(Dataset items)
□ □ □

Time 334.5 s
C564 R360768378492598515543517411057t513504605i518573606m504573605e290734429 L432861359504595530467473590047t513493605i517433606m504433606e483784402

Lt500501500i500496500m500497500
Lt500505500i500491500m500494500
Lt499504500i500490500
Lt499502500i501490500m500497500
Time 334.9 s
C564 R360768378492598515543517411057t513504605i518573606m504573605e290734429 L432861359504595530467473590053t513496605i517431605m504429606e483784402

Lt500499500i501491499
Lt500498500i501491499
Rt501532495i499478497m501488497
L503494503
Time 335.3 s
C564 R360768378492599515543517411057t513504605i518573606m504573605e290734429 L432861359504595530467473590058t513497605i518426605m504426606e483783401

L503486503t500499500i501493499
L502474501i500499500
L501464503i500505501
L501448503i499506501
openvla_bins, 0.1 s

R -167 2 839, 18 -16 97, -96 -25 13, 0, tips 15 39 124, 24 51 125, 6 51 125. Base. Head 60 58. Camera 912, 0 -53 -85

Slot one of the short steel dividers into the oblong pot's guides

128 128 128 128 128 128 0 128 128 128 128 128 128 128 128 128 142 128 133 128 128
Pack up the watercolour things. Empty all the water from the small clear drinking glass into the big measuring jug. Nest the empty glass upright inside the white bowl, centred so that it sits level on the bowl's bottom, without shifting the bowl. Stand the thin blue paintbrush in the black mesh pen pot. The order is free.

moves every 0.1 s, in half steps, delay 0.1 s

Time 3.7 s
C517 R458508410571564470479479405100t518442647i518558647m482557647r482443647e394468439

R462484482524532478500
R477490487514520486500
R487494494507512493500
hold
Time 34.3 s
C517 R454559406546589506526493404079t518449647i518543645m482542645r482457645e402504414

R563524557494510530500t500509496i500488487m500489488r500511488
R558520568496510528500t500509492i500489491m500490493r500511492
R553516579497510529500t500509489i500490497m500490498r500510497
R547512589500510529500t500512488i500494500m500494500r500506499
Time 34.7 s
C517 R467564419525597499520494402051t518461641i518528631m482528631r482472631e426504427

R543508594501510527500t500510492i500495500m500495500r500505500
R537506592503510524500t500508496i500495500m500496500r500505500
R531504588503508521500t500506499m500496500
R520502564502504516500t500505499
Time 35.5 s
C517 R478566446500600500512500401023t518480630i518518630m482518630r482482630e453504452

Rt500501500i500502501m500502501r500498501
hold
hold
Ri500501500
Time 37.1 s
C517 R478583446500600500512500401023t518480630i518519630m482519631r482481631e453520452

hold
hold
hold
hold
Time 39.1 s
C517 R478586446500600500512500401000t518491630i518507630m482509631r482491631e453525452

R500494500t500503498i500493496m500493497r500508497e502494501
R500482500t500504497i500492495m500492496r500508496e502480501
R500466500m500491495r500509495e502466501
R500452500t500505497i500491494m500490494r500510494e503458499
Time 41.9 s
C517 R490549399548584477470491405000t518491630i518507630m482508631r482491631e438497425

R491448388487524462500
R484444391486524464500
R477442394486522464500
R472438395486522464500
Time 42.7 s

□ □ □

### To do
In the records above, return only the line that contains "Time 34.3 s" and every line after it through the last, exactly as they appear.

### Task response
Time 34.3 s
C517 R454559406546589506526493404079t518449647i518543645m482542645r482457645e402504414

R563524557494510530500t500509496i500488487m500489488r500511488
R558520568496510528500t500509492i500489491m500490493r500511492
R553516579497510529500t500509489i500490497m500490498r500510497
R547512589500510529500t500512488i500494500m500494500r500506499
Time 34.7 s
C517 R467564419525597499520494402051t518461641i518528631m482528631r482472631e426504427

R543508594501510527500t500510492i500495500m500495500r500505500
R537506592503510524500t500508496i500495500m500496500r500505500
R531504588503508521500t500506499m500496500
R520502564502504516500t500505499
Time 35.5 s
C517 R478566446500600500512500401023t518480630i518518630m482518630r482482630e453504452

Rt500501500i500502501m500502501r500498501
hold
hold
Ri500501500
Time 37.1 s
C517 R478583446500600500512500401023t518480630i518519630m482519631r482481631e453520452

hold
hold
hold
hold
Time 39.1 s
C517 R478586446500600500512500401000t518491630i518507630m482509631r482491631e453525452

R500494500t500503498i500493496m500493497r500508497e502494501
R500482500t500504497i500492495m500492496r500508496e502480501
R500466500m500491495r500509495e502466501
R500452500t500505497i500491494m500490494r500510494e503458499
Time 41.9 s
C517 R490549399548584477470491405000t518491630i518507630m482508631r482491631e438497425

R491448388487524462500
R484444391486524464500
R477442394486522464500
R472438395486522464500
Time 42.7 s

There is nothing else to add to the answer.